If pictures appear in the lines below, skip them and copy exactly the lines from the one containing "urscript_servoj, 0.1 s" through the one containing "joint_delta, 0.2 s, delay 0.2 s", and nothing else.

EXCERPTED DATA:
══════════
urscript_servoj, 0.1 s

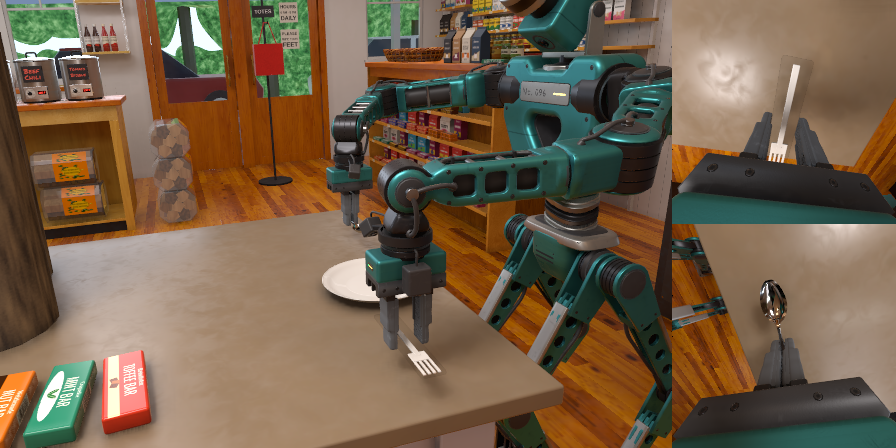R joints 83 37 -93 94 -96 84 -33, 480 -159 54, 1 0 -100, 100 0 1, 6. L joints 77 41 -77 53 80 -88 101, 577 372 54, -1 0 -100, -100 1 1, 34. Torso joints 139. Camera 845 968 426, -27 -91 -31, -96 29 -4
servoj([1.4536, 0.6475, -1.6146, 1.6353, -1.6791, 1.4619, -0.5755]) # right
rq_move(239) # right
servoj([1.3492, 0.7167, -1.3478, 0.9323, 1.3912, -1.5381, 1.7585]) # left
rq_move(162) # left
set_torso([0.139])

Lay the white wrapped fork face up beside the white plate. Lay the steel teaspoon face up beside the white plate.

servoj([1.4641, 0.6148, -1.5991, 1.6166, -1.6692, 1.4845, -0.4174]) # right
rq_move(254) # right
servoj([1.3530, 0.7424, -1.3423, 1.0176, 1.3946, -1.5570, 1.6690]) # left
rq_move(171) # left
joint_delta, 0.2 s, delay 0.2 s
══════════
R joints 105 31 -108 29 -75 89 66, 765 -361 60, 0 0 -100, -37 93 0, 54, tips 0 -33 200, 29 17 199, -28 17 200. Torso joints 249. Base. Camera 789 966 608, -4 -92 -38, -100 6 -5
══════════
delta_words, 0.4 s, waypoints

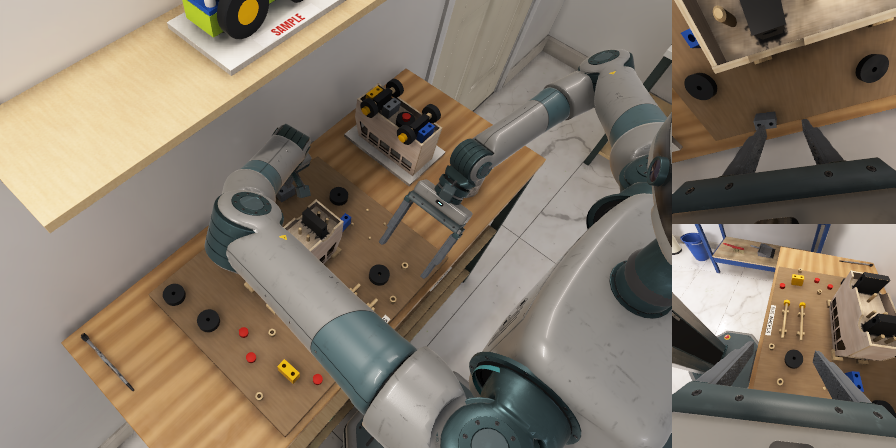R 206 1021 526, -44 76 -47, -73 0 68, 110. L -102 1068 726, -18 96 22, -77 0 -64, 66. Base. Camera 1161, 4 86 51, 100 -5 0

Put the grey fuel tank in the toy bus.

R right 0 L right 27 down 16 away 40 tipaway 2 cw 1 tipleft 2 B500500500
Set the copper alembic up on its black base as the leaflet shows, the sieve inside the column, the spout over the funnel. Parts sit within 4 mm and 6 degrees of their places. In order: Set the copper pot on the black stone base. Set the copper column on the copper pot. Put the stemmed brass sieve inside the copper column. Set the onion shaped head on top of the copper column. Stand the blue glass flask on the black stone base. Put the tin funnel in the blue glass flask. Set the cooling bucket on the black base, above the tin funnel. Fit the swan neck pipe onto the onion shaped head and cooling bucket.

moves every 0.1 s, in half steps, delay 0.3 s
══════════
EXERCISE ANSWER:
urscript_servoj, 0.1 s

R joints 83 37 -93 94 -96 84 -33, 480 -159 54, 1 0 -100, 100 0 1, 6. L joints 77 41 -77 53 80 -88 101, 577 372 54, -1 0 -100, -100 1 1, 34. Torso joints 139. Camera 845 968 426, -27 -91 -31, -96 29 -4
servoj([1.4536, 0.6475, -1.6146, 1.6353, -1.6791, 1.4619, -0.5755]) # right
rq_move(239) # right
servoj([1.3492, 0.7167, -1.3478, 0.9323, 1.3912, -1.5381, 1.7585]) # left
rq_move(162) # left
set_torso([0.139])

Lay the white wrapped fork face up beside the white plate. Lay the steel teaspoon face up beside the white plate.

servoj([1.4641, 0.6148, -1.5991, 1.6166, -1.6692, 1.4845, -0.4174]) # right
rq_move(254) # right
servoj([1.3530, 0.7424, -1.3423, 1.0176, 1.3946, -1.5570, 1.6690]) # left
rq_move(171) # left
joint_delta, 0.2 s, delay 0.2 s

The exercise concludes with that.